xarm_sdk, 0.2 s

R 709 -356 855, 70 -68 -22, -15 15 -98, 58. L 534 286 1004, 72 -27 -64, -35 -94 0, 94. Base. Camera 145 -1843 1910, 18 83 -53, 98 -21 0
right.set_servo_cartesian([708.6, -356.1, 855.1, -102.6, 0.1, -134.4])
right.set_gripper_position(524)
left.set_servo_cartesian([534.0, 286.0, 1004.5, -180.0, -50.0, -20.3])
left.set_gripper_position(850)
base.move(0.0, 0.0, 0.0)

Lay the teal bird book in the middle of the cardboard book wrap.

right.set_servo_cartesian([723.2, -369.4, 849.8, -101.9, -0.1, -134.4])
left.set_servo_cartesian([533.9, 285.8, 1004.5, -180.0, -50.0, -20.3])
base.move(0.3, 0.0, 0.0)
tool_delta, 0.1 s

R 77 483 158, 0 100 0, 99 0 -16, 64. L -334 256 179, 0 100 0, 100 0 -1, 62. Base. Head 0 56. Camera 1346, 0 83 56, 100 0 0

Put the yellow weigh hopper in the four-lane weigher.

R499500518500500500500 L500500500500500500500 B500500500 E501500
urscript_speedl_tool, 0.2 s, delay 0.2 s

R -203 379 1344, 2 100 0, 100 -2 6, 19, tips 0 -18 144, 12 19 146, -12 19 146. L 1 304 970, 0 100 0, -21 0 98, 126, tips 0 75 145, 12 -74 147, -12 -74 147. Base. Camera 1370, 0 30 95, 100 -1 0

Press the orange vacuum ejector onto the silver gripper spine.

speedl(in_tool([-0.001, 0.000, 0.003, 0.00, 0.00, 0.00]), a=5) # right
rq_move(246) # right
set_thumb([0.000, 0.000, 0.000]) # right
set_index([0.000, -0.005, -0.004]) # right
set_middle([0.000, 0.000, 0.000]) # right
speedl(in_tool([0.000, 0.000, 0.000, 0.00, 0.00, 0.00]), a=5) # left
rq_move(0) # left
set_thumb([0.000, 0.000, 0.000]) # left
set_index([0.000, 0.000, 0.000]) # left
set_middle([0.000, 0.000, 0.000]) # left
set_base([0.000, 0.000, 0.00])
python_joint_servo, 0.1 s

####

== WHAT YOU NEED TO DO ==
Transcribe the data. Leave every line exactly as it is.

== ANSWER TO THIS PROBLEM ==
xarm_sdk, 0.2 s

R 709 -356 855, 70 -68 -22, -15 15 -98, 58. L 534 286 1004, 72 -27 -64, -35 -94 0, 94. Base. Camera 145 -1843 1910, 18 83 -53, 98 -21 0
right.set_servo_cartesian([708.6, -356.1, 855.1, -102.6, 0.1, -134.4])
right.set_gripper_position(524)
left.set_servo_cartesian([534.0, 286.0, 1004.5, -180.0, -50.0, -20.3])
left.set_gripper_position(850)
base.move(0.0, 0.0, 0.0)

Lay the teal bird book in the middle of the cardboard book wrap.

right.set_servo_cartesian([723.2, -369.4, 849.8, -101.9, -0.1, -134.4])
left.set_servo_cartesian([533.9, 285.8, 1004.5, -180.0, -50.0, -20.3])
base.move(0.3, 0.0, 0.0)
tool_delta, 0.1 s

R 77 483 158, 0 100 0, 99 0 -16, 64. L -334 256 179, 0 100 0, 100 0 -1, 62. Base. Head 0 56. Camera 1346, 0 83 56, 100 0 0

Put the yellow weigh hopper in the four-lane weigher.

R499500518500500500500 L500500500500500500500 B500500500 E501500
urscript_speedl_tool, 0.2 s, delay 0.2 s

R -203 379 1344, 2 100 0, 100 -2 6, 19, tips 0 -18 144, 12 19 146, -12 19 146. L 1 304 970, 0 100 0, -21 0 98, 126, tips 0 75 145, 12 -74 147, -12 -74 147. Base. Camera 1370, 0 30 95, 100 -1 0

Press the orange vacuum ejector onto the silver gripper spine.

speedl(in_tool([-0.001, 0.000, 0.003, 0.00, 0.00, 0.00]), a=5) # right
rq_move(246) # right
set_thumb([0.000, 0.000, 0.000]) # right
set_index([0.000, -0.005, -0.004]) # right
set_middle([0.000, 0.000, 0.000]) # right
speedl(in_tool([0.000, 0.000, 0.000, 0.00, 0.00, 0.00]), a=5) # left
rq_move(0) # left
set_thumb([0.000, 0.000, 0.000]) # left
set_index([0.000, 0.000, 0.000]) # left
set_middle([0.000, 0.000, 0.000]) # left
set_base([0.000, 0.000, 0.00])
python_joint_servo, 0.1 s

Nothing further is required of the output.